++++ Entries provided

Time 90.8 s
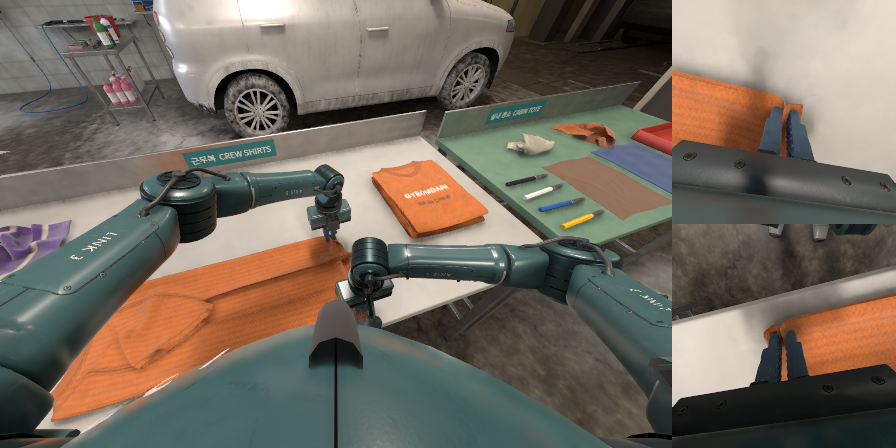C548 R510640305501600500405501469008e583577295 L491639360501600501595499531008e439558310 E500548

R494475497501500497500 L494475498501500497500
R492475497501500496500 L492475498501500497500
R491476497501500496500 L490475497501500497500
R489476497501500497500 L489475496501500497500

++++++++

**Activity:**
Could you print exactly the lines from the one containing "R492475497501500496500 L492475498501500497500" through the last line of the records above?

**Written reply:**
R492475497501500496500 L492475498501500497500
R491476497501500496500 L490475497501500497500
R489476497501500497500 L489475496501500497500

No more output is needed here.